The reliability of the study is mainly ensured by examining naturally occurring interaction, rather than using researcher-prompted interactions (i.e., interviews) which then need to be generalized to everyday life. The data captures what actually happened in these MB courses.
To ensure the validity of the analytic claims, we did the following. Firstly, the first three authors made transcriptions and analytic observations independently and then collectively transcribed and analyzed the data extracts we selected. The three teachers reviewed the findings in light of their practitioner experience of the teaching process. Secondly, we adopted the standard CA practice of looking at how participants themselves display their understanding of what is happening in interaction, particularly the actions being performed in previous turns at talk. This is a crucial way of establishing validity because we could check our claims against the understandings displayed by participants.

Results

Material from all three teachers was included evenly in the analytical process, but the extracts presented in the paper are teachers B and C. Extracts were chosen on the basis that they represent repeatedly seen conversational patterns, were succinct, and could make sense to a reader outside the overall context of the conversation that had preceded the extract.
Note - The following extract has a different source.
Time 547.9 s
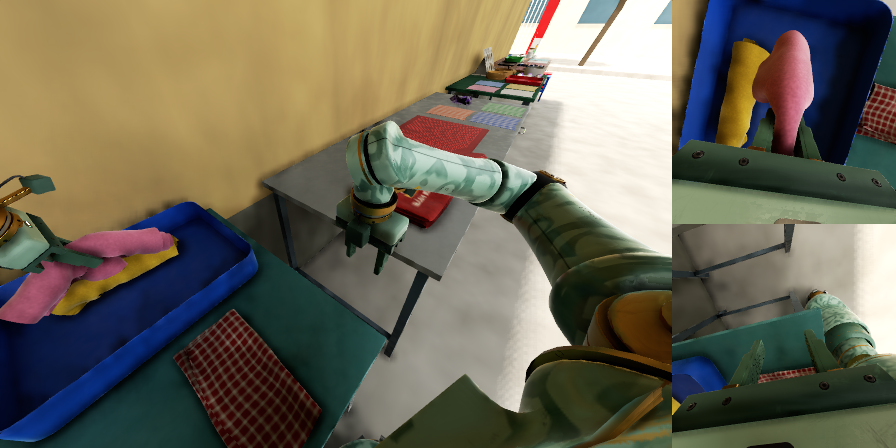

There are a wide range of interactive patterns involved in inquiry. Here, we focus on three overarching practices which we observed repeatedly across the whole data set: turn-taking talk that involves questions and reformulations; talk that develops participants’ competence in a specific way of talking about experience; and talk that reinforces intersubjective connection and affiliation. The observed features of these three interactional practices are presented below and are illustrated through reference to numbered lines on transcript examples. The interactional practices are interrelated so overlap is inevitable. In each of the three sections below, therefore, priority is given to highlighting the key features of the practice under consideration, but aspects of the other two are also mentioned (T = teacher; A, B, or C = group; P = participant numbered in the order of first to speak).
1.
Turn-Taking Talk that Involves Questioning and Reformulations
 
A turn-taking feature of generic pedagogical discourse contexts is a three-turn sequence in which the teacher asks a question (first turn), followed by the participant(s) answer (second turn), and then the turn routinely goes back to the teacher who gives a response (third turn) (Lee 2007). We found this characteristic three-turn sequence to be consistently employed by the MB teacher during inquiry sequences. Participants usually self-select to respond and shape the teacher’s third-turn response by choosing the timing and content of their second-turn contributions. A range of methods of teacher first- and third-turn responses were observed with a common theme of reformulating participants’ talk to satisfy the institutional aims of the MB course.
Extract 1 (session 2)
In extract 1, the teacher offers a complex first-turn part which contains a number of rephrased questions and instructions for the participants (1–7). In questioning the participants, the teacher also does some instructing work: establishing what is expected and required of participants in their next turn. The teacher alternates between a permissive, tentative openness which allows whatever was “experienced” or “noticed” to be shared (“perhaps sharing,” “different things”) and a prescriptive instruction about what is required of them (“let’s start off just by … just … little snippets”). The teacher limits the type of preferred range of possible response options and specifically directs the participants to talk about what they noticed in their experience as opposed to, for example, asking for feedback on the exercise or an evaluative question like “how well did you manage that?”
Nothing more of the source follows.